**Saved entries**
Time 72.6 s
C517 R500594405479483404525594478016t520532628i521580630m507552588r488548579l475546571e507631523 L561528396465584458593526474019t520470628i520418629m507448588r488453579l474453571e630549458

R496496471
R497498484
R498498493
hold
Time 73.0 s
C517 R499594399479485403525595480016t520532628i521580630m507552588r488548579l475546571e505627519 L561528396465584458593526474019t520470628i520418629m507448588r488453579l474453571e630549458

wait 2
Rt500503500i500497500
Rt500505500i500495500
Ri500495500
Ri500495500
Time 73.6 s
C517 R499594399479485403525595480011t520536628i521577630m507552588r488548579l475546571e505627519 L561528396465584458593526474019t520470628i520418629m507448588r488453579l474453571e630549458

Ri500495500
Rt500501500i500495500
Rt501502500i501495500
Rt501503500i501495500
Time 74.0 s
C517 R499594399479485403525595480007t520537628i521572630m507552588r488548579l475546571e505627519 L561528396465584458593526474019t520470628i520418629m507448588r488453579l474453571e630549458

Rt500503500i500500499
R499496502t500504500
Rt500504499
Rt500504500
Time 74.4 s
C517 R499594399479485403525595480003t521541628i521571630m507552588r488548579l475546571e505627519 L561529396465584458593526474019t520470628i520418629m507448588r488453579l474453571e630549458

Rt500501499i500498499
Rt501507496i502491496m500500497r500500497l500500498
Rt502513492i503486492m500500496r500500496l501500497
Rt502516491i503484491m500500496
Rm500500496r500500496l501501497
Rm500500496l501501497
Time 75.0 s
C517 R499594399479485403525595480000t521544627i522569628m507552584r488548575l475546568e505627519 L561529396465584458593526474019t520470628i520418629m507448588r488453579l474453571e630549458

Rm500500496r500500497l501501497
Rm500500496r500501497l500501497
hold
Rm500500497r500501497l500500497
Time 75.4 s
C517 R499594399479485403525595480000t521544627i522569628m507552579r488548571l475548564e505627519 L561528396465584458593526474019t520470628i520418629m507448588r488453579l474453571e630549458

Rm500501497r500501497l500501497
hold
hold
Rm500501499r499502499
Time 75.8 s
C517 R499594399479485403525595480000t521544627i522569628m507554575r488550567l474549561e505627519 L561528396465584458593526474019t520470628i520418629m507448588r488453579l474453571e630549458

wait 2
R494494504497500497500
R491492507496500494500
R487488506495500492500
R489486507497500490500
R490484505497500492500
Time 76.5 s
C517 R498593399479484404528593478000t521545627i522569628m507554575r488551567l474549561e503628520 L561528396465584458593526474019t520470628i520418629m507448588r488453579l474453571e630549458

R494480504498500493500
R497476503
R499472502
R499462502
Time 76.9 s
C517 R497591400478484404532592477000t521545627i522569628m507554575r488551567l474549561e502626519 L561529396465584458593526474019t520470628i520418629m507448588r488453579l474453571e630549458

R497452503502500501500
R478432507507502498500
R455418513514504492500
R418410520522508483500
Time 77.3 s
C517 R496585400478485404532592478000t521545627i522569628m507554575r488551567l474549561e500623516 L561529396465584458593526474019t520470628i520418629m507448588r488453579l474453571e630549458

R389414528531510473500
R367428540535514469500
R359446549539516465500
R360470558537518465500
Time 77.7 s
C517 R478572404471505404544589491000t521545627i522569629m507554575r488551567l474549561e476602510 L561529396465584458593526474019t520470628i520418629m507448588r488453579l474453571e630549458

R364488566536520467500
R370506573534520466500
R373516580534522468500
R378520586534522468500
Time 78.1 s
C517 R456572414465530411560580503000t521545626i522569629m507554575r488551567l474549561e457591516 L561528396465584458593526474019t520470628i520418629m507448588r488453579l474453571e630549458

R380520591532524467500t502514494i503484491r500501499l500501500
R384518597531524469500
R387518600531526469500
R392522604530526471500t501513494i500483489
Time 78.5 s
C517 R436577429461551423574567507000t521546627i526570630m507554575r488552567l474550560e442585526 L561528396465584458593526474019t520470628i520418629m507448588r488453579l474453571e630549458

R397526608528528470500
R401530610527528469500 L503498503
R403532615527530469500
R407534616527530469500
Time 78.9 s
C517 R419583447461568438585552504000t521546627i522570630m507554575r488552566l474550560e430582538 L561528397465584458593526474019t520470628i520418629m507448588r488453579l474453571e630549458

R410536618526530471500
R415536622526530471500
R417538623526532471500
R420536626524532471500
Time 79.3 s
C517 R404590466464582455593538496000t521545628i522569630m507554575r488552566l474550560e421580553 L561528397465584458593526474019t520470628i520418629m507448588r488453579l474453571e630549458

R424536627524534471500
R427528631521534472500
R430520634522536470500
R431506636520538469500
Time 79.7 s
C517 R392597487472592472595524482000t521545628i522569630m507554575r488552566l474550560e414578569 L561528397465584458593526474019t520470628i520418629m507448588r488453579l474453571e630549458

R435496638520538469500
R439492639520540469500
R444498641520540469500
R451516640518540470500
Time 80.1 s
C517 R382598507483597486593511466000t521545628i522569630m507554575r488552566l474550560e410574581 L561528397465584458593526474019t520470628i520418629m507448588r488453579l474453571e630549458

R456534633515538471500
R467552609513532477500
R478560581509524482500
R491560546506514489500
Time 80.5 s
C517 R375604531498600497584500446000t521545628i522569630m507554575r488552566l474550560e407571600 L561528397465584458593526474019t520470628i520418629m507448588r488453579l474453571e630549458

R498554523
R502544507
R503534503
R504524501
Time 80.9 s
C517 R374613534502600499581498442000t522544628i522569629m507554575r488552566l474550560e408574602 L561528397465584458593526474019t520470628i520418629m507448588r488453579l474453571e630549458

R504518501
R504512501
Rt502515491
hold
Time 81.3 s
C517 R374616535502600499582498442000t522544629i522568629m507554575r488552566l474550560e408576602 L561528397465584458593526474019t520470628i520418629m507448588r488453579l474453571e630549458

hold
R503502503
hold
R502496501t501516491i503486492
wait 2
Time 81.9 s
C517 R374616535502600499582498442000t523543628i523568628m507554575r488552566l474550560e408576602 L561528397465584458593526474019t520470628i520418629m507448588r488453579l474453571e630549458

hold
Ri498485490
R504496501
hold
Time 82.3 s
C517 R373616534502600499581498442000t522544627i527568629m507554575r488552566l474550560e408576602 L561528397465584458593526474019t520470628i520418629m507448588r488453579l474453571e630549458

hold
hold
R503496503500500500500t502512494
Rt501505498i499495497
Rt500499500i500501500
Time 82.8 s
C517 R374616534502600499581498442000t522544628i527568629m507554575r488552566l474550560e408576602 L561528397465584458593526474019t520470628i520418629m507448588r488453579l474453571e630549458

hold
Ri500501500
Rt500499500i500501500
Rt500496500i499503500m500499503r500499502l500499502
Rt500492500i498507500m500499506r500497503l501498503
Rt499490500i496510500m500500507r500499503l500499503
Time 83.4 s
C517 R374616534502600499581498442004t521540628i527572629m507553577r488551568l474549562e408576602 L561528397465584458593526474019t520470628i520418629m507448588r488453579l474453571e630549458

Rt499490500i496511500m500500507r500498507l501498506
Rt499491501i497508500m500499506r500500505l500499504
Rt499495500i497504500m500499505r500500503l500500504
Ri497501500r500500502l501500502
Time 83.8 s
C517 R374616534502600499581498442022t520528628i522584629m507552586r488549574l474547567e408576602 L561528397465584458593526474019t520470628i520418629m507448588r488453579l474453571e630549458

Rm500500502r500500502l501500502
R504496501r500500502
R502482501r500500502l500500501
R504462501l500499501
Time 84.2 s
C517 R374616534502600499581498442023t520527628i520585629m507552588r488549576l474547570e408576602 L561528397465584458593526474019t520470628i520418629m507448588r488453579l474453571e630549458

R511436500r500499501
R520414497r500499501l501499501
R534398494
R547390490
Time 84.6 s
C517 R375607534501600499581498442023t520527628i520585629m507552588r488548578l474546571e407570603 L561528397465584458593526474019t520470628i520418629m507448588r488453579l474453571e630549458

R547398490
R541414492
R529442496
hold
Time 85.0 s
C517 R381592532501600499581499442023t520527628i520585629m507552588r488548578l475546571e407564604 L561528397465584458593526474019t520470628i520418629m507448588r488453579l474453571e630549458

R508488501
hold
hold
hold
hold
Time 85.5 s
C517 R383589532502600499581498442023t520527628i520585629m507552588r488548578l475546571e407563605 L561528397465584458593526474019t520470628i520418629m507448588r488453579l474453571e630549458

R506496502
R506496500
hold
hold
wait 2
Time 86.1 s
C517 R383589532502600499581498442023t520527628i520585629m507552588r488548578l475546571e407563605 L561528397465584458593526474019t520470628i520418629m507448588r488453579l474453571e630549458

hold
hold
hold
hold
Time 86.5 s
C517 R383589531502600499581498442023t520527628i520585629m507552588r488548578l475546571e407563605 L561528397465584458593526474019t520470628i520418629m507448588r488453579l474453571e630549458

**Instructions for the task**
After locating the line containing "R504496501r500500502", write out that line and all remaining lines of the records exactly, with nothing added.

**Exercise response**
R504496501r500500502
R502482501r500500502l500500501
R504462501l500499501
Time 84.2 s
C517 R374616534502600499581498442023t520527628i520585629m507552588r488549576l474547570e408576602 L561528397465584458593526474019t520470628i520418629m507448588r488453579l474453571e630549458

R511436500r500499501
R520414497r500499501l501499501
R534398494
R547390490
Time 84.6 s
C517 R375607534501600499581498442023t520527628i520585629m507552588r488548578l474546571e407570603 L561528397465584458593526474019t520470628i520418629m507448588r488453579l474453571e630549458

R547398490
R541414492
R529442496
hold
Time 85.0 s
C517 R381592532501600499581499442023t520527628i520585629m507552588r488548578l475546571e407564604 L561528397465584458593526474019t520470628i520418629m507448588r488453579l474453571e630549458

R508488501
hold
hold
hold
hold
Time 85.5 s
C517 R383589532502600499581498442023t520527628i520585629m507552588r488548578l475546571e407563605 L561528397465584458593526474019t520470628i520418629m507448588r488453579l474453571e630549458

R506496502
R506496500
hold
hold
wait 2
Time 86.1 s
C517 R383589532502600499581498442023t520527628i520585629m507552588r488548578l475546571e407563605 L561528397465584458593526474019t520470628i520418629m507448588r488453579l474453571e630549458

hold
hold
hold
hold
Time 86.5 s
C517 R383589531502600499581498442023t520527628i520585629m507552588r488548578l475546571e407563605 L561528397465584458593526474019t520470628i520418629m507448588r488453579l474453571e630549458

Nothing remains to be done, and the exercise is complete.